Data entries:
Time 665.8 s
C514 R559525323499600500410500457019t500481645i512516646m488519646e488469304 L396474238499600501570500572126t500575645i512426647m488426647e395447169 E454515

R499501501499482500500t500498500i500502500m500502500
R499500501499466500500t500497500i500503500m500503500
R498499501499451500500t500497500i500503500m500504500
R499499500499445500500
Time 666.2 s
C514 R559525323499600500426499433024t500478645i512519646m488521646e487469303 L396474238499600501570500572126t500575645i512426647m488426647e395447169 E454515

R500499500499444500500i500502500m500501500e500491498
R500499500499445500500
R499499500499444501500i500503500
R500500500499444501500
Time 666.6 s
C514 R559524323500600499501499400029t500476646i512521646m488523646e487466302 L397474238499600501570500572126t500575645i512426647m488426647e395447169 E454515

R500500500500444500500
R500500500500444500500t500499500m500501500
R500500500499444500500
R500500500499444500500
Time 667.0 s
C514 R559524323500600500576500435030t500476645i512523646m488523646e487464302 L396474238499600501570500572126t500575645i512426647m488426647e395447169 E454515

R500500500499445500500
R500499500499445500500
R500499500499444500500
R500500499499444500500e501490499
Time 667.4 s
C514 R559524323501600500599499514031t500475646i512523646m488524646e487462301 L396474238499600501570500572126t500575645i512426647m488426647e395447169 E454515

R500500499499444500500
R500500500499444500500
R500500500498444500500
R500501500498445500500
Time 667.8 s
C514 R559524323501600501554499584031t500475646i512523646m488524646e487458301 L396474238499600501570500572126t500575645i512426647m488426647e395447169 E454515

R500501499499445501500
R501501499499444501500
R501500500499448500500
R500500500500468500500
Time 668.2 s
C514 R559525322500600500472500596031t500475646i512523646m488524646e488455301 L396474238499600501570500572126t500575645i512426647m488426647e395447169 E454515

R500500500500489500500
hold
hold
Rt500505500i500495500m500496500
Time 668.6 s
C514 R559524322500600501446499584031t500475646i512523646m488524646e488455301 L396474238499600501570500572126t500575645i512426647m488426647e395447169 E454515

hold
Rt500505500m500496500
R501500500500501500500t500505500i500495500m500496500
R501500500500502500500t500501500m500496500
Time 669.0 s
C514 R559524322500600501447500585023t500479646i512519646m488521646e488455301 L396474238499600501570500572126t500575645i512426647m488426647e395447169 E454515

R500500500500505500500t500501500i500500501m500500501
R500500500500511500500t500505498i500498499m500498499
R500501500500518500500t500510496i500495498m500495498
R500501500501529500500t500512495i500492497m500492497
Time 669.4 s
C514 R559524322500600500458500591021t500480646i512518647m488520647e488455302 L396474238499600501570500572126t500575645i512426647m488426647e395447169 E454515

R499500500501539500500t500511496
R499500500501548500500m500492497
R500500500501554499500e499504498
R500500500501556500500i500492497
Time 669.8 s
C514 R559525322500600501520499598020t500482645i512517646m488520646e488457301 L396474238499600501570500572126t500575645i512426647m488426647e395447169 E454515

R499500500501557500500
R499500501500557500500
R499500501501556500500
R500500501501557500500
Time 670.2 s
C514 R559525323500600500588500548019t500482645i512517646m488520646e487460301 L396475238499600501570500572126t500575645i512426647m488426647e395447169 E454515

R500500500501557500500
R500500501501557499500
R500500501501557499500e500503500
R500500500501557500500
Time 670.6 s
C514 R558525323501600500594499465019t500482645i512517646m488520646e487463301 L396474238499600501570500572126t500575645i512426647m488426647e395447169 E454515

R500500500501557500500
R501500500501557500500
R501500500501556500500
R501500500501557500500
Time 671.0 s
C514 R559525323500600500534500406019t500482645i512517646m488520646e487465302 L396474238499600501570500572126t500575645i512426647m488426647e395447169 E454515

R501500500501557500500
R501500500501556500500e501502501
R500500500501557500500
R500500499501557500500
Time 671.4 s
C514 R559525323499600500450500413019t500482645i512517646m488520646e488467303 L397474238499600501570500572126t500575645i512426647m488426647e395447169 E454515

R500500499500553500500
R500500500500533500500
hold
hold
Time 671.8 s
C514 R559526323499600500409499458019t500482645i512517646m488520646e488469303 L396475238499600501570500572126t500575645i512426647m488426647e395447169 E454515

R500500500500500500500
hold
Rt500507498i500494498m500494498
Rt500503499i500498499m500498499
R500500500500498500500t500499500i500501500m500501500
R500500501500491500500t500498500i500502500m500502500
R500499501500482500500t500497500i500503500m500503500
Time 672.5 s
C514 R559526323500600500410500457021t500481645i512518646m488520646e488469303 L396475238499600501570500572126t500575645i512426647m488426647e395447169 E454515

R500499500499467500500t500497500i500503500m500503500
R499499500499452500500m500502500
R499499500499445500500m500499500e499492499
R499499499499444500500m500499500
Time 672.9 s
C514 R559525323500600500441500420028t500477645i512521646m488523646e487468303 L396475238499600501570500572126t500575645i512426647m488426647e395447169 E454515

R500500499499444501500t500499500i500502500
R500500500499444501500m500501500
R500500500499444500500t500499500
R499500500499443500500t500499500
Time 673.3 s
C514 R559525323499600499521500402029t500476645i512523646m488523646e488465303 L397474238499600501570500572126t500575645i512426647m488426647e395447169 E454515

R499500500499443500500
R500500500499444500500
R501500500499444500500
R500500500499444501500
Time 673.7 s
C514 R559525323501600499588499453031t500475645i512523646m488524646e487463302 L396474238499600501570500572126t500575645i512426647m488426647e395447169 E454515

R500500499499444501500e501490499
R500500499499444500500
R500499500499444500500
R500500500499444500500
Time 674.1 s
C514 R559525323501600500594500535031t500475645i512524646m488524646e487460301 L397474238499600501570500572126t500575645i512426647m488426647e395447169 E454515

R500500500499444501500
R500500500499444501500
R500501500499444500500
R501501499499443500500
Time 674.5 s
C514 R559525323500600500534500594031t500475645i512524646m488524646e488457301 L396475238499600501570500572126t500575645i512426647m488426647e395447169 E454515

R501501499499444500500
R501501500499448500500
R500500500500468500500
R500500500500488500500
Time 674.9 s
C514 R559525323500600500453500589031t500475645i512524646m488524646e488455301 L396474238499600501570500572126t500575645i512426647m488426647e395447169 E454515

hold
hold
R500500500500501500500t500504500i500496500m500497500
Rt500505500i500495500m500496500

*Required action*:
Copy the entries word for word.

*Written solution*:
Time 665.8 s
C514 R559525323499600500410500457019t500481645i512516646m488519646e488469304 L396474238499600501570500572126t500575645i512426647m488426647e395447169 E454515

R499501501499482500500t500498500i500502500m500502500
R499500501499466500500t500497500i500503500m500503500
R498499501499451500500t500497500i500503500m500504500
R499499500499445500500
Time 666.2 s
C514 R559525323499600500426499433024t500478645i512519646m488521646e487469303 L396474238499600501570500572126t500575645i512426647m488426647e395447169 E454515

R500499500499444500500i500502500m500501500e500491498
R500499500499445500500
R499499500499444501500i500503500
R500500500499444501500
Time 666.6 s
C514 R559524323500600499501499400029t500476646i512521646m488523646e487466302 L397474238499600501570500572126t500575645i512426647m488426647e395447169 E454515

R500500500500444500500
R500500500500444500500t500499500m500501500
R500500500499444500500
R500500500499444500500
Time 667.0 s
C514 R559524323500600500576500435030t500476645i512523646m488523646e487464302 L396474238499600501570500572126t500575645i512426647m488426647e395447169 E454515

R500500500499445500500
R500499500499445500500
R500499500499444500500
R500500499499444500500e501490499
Time 667.4 s
C514 R559524323501600500599499514031t500475646i512523646m488524646e487462301 L396474238499600501570500572126t500575645i512426647m488426647e395447169 E454515

R500500499499444500500
R500500500499444500500
R500500500498444500500
R500501500498445500500
Time 667.8 s
C514 R559524323501600501554499584031t500475646i512523646m488524646e487458301 L396474238499600501570500572126t500575645i512426647m488426647e395447169 E454515

R500501499499445501500
R501501499499444501500
R501500500499448500500
R500500500500468500500
Time 668.2 s
C514 R559525322500600500472500596031t500475646i512523646m488524646e488455301 L396474238499600501570500572126t500575645i512426647m488426647e395447169 E454515

R500500500500489500500
hold
hold
Rt500505500i500495500m500496500
Time 668.6 s
C514 R559524322500600501446499584031t500475646i512523646m488524646e488455301 L396474238499600501570500572126t500575645i512426647m488426647e395447169 E454515

hold
Rt500505500m500496500
R501500500500501500500t500505500i500495500m500496500
R501500500500502500500t500501500m500496500
Time 669.0 s
C514 R559524322500600501447500585023t500479646i512519646m488521646e488455301 L396474238499600501570500572126t500575645i512426647m488426647e395447169 E454515

R500500500500505500500t500501500i500500501m500500501
R500500500500511500500t500505498i500498499m500498499
R500501500500518500500t500510496i500495498m500495498
R500501500501529500500t500512495i500492497m500492497
Time 669.4 s
C514 R559524322500600500458500591021t500480646i512518647m488520647e488455302 L396474238499600501570500572126t500575645i512426647m488426647e395447169 E454515

R499500500501539500500t500511496
R499500500501548500500m500492497
R500500500501554499500e499504498
R500500500501556500500i500492497
Time 669.8 s
C514 R559525322500600501520499598020t500482645i512517646m488520646e488457301 L396474238499600501570500572126t500575645i512426647m488426647e395447169 E454515

R499500500501557500500
R499500501500557500500
R499500501501556500500
R500500501501557500500
Time 670.2 s
C514 R559525323500600500588500548019t500482645i512517646m488520646e487460301 L396475238499600501570500572126t500575645i512426647m488426647e395447169 E454515

R500500500501557500500
R500500501501557499500
R500500501501557499500e500503500
R500500500501557500500
Time 670.6 s
C514 R558525323501600500594499465019t500482645i512517646m488520646e487463301 L396474238499600501570500572126t500575645i512426647m488426647e395447169 E454515

R500500500501557500500
R501500500501557500500
R501500500501556500500
R501500500501557500500
Time 671.0 s
C514 R559525323500600500534500406019t500482645i512517646m488520646e487465302 L396474238499600501570500572126t500575645i512426647m488426647e395447169 E454515

R501500500501557500500
R501500500501556500500e501502501
R500500500501557500500
R500500499501557500500
Time 671.4 s
C514 R559525323499600500450500413019t500482645i512517646m488520646e488467303 L397474238499600501570500572126t500575645i512426647m488426647e395447169 E454515

R500500499500553500500
R500500500500533500500
hold
hold
Time 671.8 s
C514 R559526323499600500409499458019t500482645i512517646m488520646e488469303 L396475238499600501570500572126t500575645i512426647m488426647e395447169 E454515

R500500500500500500500
hold
Rt500507498i500494498m500494498
Rt500503499i500498499m500498499
R500500500500498500500t500499500i500501500m500501500
R500500501500491500500t500498500i500502500m500502500
R500499501500482500500t500497500i500503500m500503500
Time 672.5 s
C514 R559526323500600500410500457021t500481645i512518646m488520646e488469303 L396475238499600501570500572126t500575645i512426647m488426647e395447169 E454515

R500499500499467500500t500497500i500503500m500503500
R499499500499452500500m500502500
R499499500499445500500m500499500e499492499
R499499499499444500500m500499500
Time 672.9 s
C514 R559525323500600500441500420028t500477645i512521646m488523646e487468303 L396475238499600501570500572126t500575645i512426647m488426647e395447169 E454515

R500500499499444501500t500499500i500502500
R500500500499444501500m500501500
R500500500499444500500t500499500
R499500500499443500500t500499500
Time 673.3 s
C514 R559525323499600499521500402029t500476645i512523646m488523646e488465303 L397474238499600501570500572126t500575645i512426647m488426647e395447169 E454515

R499500500499443500500
R500500500499444500500
R501500500499444500500
R500500500499444501500
Time 673.7 s
C514 R559525323501600499588499453031t500475645i512523646m488524646e487463302 L396474238499600501570500572126t500575645i512426647m488426647e395447169 E454515

R500500499499444501500e501490499
R500500499499444500500
R500499500499444500500
R500500500499444500500
Time 674.1 s
C514 R559525323501600500594500535031t500475645i512524646m488524646e487460301 L397474238499600501570500572126t500575645i512426647m488426647e395447169 E454515

R500500500499444501500
R500500500499444501500
R500501500499444500500
R501501499499443500500
Time 674.5 s
C514 R559525323500600500534500594031t500475645i512524646m488524646e488457301 L396475238499600501570500572126t500575645i512426647m488426647e395447169 E454515

R501501499499444500500
R501501500499448500500
R500500500500468500500
R500500500500488500500
Time 674.9 s
C514 R559525323500600500453500589031t500475645i512524646m488524646e488455301 L396474238499600501570500572126t500575645i512426647m488426647e395447169 E454515

hold
hold
R500500500500501500500t500504500i500496500m500497500
Rt500505500i500495500m500496500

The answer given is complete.